DISSOCIATION OF SENSIBILITY



Dr. Hareshwar Roy

INTRODUCTION:


Eliot has introduced numerous critical concepts. They have gained wide currency and have showed broad influence on criticism.  ‘Dissociation of sensibility’ is one of them. It has been hotly debated by critics. This concept has given a new direction and new tools of criticism. It has now become a very popular literary term which was first used by him in his essay “The Metaphysical Poets”. It refers to the way in which intellectual thought was separated from the experience of feeling in the seventeenth century poetry.
ORIGIN OF TERMINOLOGY:


 Eliot coined this phrase in 1921 in his essay ‘The Metaphysical Poets’. He used this term to describe the disjunction of thought and feeling that he perceives in English literature from the seventeenth century onward. In this essay Eliot attempts to define the metaphysical poets. Eliot is of the view that the poets of the seventeenth century possessed a mechanism of sensibility which could devour any kind of experience.

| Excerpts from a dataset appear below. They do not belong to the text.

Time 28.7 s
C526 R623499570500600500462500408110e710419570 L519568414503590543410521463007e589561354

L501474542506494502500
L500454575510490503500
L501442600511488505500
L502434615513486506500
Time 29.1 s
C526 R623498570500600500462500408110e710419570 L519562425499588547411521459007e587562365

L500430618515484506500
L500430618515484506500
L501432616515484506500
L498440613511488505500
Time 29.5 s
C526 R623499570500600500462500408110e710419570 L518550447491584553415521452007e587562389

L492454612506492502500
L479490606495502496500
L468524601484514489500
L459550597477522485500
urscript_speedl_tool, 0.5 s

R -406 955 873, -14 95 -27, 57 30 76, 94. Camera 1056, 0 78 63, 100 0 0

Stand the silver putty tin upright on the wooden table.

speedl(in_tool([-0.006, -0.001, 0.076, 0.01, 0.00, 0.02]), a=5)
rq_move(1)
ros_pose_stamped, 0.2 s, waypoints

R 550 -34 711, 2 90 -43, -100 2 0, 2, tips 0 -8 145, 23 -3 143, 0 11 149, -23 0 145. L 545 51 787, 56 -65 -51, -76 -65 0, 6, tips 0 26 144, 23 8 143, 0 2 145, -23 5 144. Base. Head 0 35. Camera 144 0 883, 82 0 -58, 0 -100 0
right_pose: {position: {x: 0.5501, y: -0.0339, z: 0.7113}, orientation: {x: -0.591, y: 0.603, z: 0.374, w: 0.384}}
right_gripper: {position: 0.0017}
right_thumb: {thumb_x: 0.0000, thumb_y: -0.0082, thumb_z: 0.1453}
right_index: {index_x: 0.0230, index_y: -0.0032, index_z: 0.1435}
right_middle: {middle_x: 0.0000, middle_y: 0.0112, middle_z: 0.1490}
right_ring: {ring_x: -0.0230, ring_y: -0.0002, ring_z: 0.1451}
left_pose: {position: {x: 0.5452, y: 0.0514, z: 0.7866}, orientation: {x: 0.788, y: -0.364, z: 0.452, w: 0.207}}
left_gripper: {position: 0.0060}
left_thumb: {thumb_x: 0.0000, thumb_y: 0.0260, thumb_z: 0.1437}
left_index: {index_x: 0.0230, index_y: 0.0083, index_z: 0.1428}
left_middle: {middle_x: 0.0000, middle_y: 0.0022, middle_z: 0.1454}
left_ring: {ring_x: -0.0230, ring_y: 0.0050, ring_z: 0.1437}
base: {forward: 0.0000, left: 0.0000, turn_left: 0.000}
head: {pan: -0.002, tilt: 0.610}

They are simple, artificial, difficult, or fantastic. Eliot argues that for Metaphysical poets a thought was an experience. It was integrated with emotional and bodily response. Since the time of John Milton thought has been divorced from feeling. As the former became more refined and subtle, the latter became cruder.

THEORY OF DISSOCIATION OF SENSIBILITY:

Eliot does not regard Tennyson and Browning as great poets. They have ideas, but they fail to transmit their ideas into emotions and sensations. Merely dry thoughts or logic do not make a great poet. In his essay of “The Metaphysical Poets”, T. S. Eliot explains how this fusion of thought and feeling takes place: “Tennyson and Browning are poets; and they think, but they do not feel their thought as immediately as the odour of a rose.” According to Eliot, the dissociation of sensibility is a linguistic and cultural malaise from which English literature and society have never recovered.  The theory of dissociation of sensibility provoked much discussion and has been challenged as a misleadingly simplification of literary history. Eliot uses John Donne’s poetry as the most prominent example of united sensibility and thought. He writes, “[a] thought to Donne was an experience; it modified his sensibility.” Eliot’s apparent appreciation of Donne’s ability to unify intellectual thought and the sensation of feeling demonstrates that he believes dissociation of sensibility to be a hindrance in the progression of poetry.



INTERPRETATIONS:

In his article “T. S. Eliot’s Theory of Dissociation,” Allen Austin describes dissociation of sensibility as a concept that “involves not only the integration of sensation and idea…but also a special kind of thought—a detached intellectuality combined with passion.” Austin asserts that Eliot defines this term in order to provide a rationale for the combination of wit and emotion. He blames that Eliot’s appreciation of thought united with emotion is also a method of defending his own poetry. It is because his writing reflects the metaphysical poets’ style of combining wit and feeling. Gates uses Eliot’s dissociation of sensibility in reference to the presence of race in literature. He writes: “For millions who originated outside Europe, however, this dissociation of sensibility has its origins in colonialism and human slavery.” Gates goes on to infer that, in this context, dissociation of sensibility reflects the way in which literature, in this sense analogous to thought, is dissociated from race and otherness.As a critic Eliot has his faults. Still, such faults do not detract Eliot’s greatness as a critic. His criticism has revolutionized the great writers of the past three centuries.